Purpose: : Rho^P23H is the most common rhodopsin mutation in humans. Current animal models that express Rho^P23H in rods exhibit retinal degeneration. In cultured mammalian cells, Rho^P23H was found in aggresomes containing chaperones (Saliba et al. 2002, J. Cell. Sci. 115, 2907) suggesting this could also be a cellular fate of Rho^P23H in retina. Thus, we examined rods for potential Rho^P23H oligomers or protein aggregates by quantitative live cell imaging.

Methods: : We generated transgenic Xenopus that expressopsin (Rho-EGFP) or P23H mutant (Rho^P23H-EGFP) cDNAs with EGFP fused to its carboxyl terminus. We utilized high-resolution live cell imaging and fluorescence recovery after photobleaching to reveal the localization and dynamics of Rho^P23H-EGFP within the photoreceptor.

Results: : Live imaging of transgenic rods showed that Rho^P23H-EGFP appears in concentrated fluorescent foci both in inner and outer segments. Based on dynamic FRAP analysis, we found that the outer segment foci were immobile aggregates. Rho^P23H-EGFP inner segment foci were mobile, with fluorescence recovery rates after photobleaching that were similar to non-aggregated Rho-EGFP. The immobile fluorescent foci were more abundant toward the distal end of the outer segment, suggesting a time-dependence for foci formation. Fluorescent foci were more abundant in rods with high Rho^P23H-EGFP expression levels, and were commonly found in disk incisures in contrast to Rho-EGFP. Rods co-expressing both Rho^P23H-EGFP and Rho-mCherry showed exclusion of Rho-mCherry from immobile fluorescent foci. Retina from transgenic Xenopus expressing Rho^P23H-EGFP showed abnormal vesicotubular structures in rod outer segment membranes in electron micrographs, which were not observed in transgenic Xenopus expressing Rho-EGFP.

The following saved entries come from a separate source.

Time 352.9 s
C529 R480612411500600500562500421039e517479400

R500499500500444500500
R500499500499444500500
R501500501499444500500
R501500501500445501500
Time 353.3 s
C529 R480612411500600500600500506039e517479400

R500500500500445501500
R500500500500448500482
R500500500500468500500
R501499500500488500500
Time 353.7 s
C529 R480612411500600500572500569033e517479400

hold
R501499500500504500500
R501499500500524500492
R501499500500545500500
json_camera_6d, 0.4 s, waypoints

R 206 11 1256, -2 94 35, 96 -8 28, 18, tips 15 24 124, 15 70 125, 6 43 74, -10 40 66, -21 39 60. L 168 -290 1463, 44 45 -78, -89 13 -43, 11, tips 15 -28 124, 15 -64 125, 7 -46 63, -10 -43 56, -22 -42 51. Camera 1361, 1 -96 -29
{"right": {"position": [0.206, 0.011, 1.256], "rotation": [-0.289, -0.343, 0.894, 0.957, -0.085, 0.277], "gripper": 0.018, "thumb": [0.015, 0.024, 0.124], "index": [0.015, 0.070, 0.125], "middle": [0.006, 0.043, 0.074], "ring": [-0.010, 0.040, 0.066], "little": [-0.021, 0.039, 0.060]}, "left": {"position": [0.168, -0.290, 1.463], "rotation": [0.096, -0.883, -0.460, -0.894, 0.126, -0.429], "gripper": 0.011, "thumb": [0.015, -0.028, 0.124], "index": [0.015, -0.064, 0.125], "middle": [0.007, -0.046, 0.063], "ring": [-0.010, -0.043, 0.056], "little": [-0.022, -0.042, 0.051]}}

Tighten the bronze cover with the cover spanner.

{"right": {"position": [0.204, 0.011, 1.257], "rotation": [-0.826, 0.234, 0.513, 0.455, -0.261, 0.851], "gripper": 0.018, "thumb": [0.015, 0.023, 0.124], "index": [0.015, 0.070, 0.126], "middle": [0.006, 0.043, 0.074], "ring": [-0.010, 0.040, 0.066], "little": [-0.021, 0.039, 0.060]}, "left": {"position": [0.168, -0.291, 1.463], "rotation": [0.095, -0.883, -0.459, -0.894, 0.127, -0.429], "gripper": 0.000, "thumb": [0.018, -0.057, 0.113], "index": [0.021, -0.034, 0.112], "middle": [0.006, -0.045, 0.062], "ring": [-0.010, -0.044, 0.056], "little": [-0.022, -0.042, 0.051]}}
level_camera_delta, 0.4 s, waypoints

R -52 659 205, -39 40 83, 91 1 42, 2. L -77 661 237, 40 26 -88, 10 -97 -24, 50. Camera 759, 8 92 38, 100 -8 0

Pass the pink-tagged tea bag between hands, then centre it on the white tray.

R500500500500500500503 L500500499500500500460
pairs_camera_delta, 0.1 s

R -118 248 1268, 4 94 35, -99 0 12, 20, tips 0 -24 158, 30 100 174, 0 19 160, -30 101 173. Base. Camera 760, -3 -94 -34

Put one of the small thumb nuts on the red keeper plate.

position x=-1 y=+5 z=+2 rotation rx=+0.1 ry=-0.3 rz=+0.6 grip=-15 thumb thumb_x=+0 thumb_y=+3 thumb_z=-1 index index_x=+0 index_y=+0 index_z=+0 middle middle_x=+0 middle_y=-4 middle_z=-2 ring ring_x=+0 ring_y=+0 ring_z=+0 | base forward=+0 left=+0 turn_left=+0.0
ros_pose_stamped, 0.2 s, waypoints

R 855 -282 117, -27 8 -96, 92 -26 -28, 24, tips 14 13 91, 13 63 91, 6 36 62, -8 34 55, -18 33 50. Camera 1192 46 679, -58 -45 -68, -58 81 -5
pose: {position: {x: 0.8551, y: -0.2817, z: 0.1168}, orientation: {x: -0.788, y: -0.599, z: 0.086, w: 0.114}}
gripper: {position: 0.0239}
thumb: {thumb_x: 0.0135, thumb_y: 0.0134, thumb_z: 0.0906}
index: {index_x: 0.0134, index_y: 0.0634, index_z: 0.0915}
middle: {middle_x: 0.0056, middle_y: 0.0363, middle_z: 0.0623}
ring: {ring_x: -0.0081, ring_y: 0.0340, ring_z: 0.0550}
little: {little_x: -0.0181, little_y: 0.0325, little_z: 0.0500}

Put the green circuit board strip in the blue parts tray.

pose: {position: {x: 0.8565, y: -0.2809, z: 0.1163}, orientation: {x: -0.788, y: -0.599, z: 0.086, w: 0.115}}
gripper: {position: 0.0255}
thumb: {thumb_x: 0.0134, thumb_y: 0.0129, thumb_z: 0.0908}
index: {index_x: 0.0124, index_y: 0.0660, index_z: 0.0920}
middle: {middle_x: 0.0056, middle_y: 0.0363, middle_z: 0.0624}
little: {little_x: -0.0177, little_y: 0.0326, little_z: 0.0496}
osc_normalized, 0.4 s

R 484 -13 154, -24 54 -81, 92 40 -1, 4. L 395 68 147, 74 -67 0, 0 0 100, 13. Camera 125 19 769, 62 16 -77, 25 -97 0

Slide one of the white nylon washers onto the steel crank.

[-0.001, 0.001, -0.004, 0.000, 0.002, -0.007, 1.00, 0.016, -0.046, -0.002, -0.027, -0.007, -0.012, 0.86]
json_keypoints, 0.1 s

Conclusions: : We have shown, for the first time, that Rho^P23H-EGFP forms aggregates in the outer segment of transgenic rods. In addition, we observed abnormal vesicotubular structures in the outer segment membranes of these animals. These results suggest a new mechanism for destabilizing the rod: mutant protein aggregation. Formation of such protein aggregates has been shown in a number of neurodegenerative diseases such as Alzheimer’s disease. Further studies will address the nature of these aggregates and their efficacy to trigger photoreceptors degeneration.